From 1750 to 1779 the Cape of Good Hope became strategically important due to the increasing competition between France and Great Britain for control of the seas. In 1780 Holland joined the American Revolutionary War in alliance with France and Spain against Great Britain; the British Government were aware of the consequences should the Cape of Good Hope fall and the impact it would have on its trade links with India and put a plan into place to capture the Cape and circumvent its use by the enemy. The first attempt was subject to prolonged delays and the fact that the French were able to reinforce their defences enabled them to successfully defend it from the British attack. From 1781 to 1791 various attempts were made to capture the station: all failed and it remained under the control of France and the French were successful in attacking and disrupting the trade cargo of the East India Company's ships that were travelling between Asian subcontinent and Europe. In 1792 hostilities temporarily ceased and by 1793 the Directors of the East India Company expressed their concern about the cape being retained by the French. The British government and the Admiralty decided to act and successfully retook it in 1795: the first Naval base was established at Table Bay.

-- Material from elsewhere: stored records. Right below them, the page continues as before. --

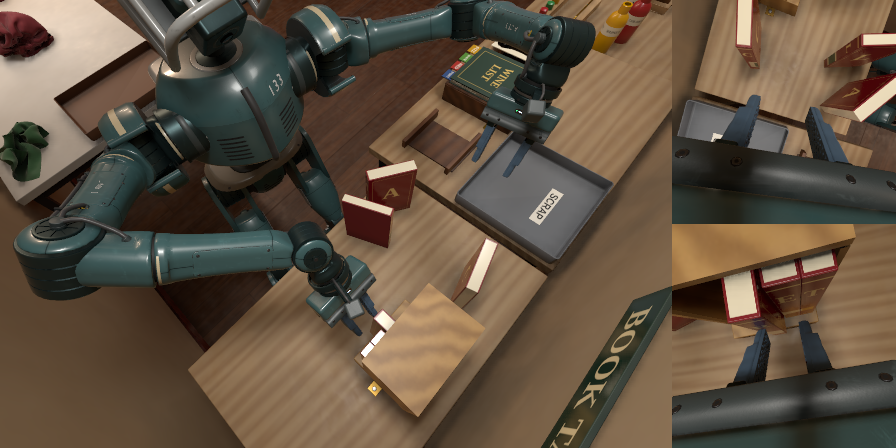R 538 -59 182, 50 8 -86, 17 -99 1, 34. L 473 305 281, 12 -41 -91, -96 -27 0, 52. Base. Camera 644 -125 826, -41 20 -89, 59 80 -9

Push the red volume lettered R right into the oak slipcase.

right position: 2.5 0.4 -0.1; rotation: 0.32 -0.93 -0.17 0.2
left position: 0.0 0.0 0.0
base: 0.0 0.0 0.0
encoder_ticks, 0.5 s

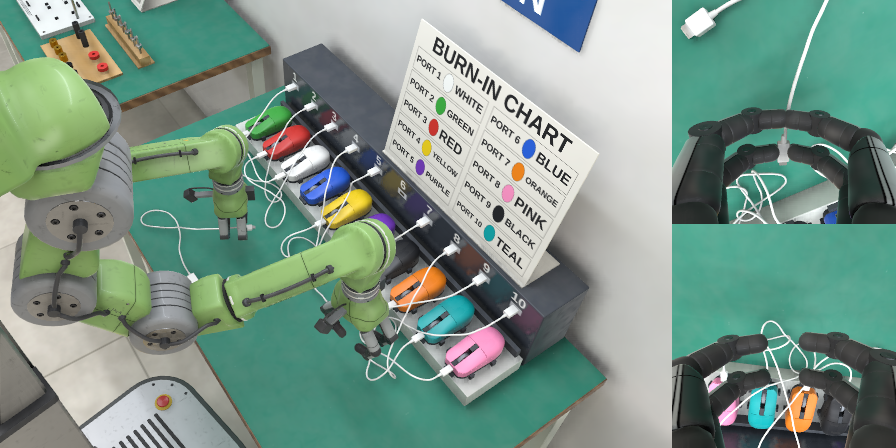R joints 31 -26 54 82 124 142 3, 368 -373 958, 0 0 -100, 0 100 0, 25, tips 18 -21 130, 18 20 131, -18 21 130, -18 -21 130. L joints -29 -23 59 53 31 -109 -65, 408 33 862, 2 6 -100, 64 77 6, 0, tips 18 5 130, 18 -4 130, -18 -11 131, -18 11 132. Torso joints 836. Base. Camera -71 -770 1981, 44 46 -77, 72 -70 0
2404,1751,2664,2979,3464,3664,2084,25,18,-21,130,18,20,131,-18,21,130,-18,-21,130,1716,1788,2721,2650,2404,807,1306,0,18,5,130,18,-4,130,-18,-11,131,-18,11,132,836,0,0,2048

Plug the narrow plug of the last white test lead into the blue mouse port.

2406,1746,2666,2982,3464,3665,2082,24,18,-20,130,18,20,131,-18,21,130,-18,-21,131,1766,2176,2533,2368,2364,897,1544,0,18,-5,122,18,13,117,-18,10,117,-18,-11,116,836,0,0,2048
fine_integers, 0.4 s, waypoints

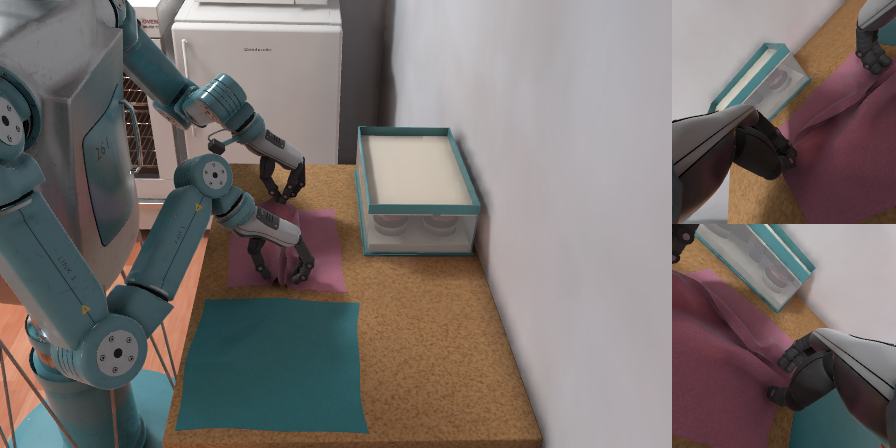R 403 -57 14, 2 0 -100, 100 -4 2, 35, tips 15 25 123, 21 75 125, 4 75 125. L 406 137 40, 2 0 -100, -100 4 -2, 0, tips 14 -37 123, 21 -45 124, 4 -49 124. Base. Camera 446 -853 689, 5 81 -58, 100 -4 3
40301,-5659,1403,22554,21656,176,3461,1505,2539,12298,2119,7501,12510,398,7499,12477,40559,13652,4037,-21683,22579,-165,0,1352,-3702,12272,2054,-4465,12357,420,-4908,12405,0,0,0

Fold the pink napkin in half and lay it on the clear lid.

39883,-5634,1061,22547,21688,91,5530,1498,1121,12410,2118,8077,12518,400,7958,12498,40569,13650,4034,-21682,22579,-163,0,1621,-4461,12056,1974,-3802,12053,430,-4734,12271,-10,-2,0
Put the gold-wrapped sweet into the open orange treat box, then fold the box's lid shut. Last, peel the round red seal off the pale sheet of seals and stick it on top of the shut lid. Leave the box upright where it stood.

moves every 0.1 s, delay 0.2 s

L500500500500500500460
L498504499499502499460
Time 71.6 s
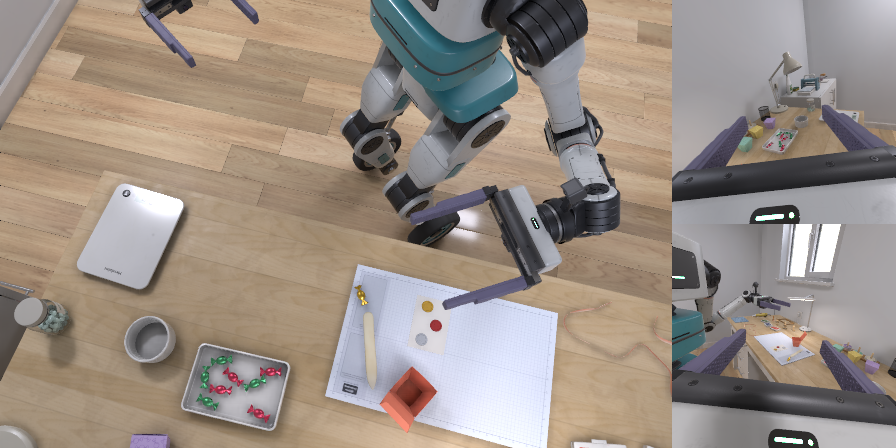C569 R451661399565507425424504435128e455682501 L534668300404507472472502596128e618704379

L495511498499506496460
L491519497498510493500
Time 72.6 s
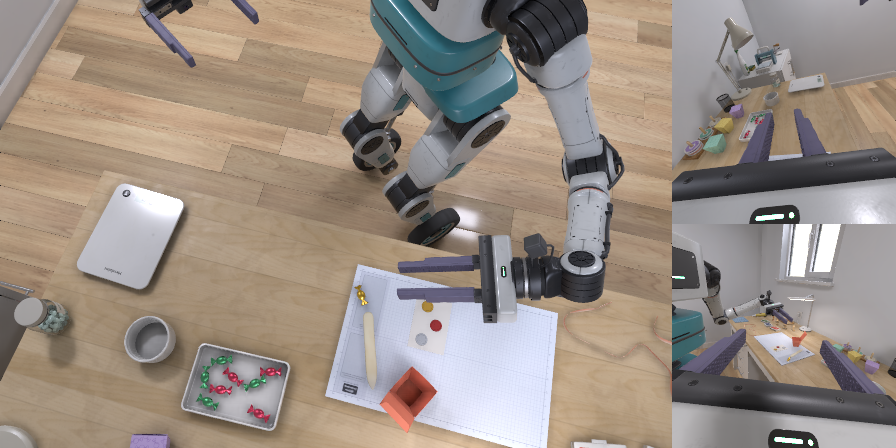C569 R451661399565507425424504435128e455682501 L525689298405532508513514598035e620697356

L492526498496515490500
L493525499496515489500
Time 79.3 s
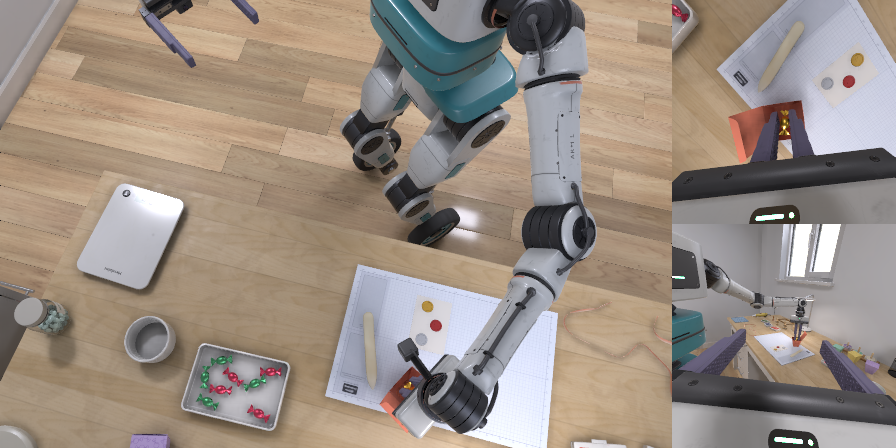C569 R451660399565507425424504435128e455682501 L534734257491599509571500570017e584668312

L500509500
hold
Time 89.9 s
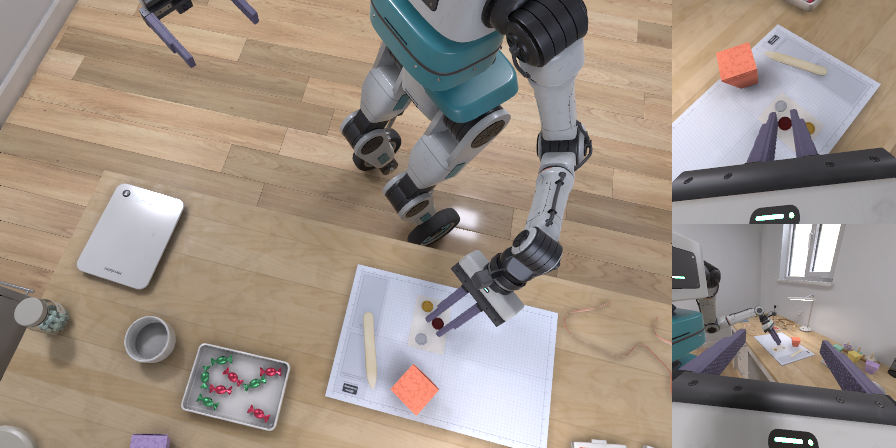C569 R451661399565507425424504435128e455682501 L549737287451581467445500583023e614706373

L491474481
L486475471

In 1802 the British government agreed to restore the Cape to the Dutch control but this was not finalized until 1803 and lasted until 1806, when a new British Administration under William Pitt cancelled the agreement between both countries and re-took the Cape once more in 1806, which effectively from this point on remained under British control. In 1811 the Royal Navy decided it wanted to move from its current base to a new base at Simon's Town bay; however the initial facilities took approximately three years to complete and were not ready until 1814. From 1815 to 1849 the base was mainly used for re-fitting and repair work on vessels and acted as a port of call for nautical surveyors who were mapping the region. During the 1850s and 1860s improvements were made to the dockyard facilities with some being re-built in order to accommodate larger ships. On 17 January 1865, it was combined with the East Indies Station to form the East Indies and Cape of Good Hope Station; however, the station was recreated as a separate station on 29 July 1867. From 1870, it absorbed the former West Africa station. By the start of the Second Boer War in 1899 a long period of relative peace had existed; the station became the main base for British Forces disembarking and embarking during the war and for supplies and equipment being shipped from Britain for the duration of the conflict.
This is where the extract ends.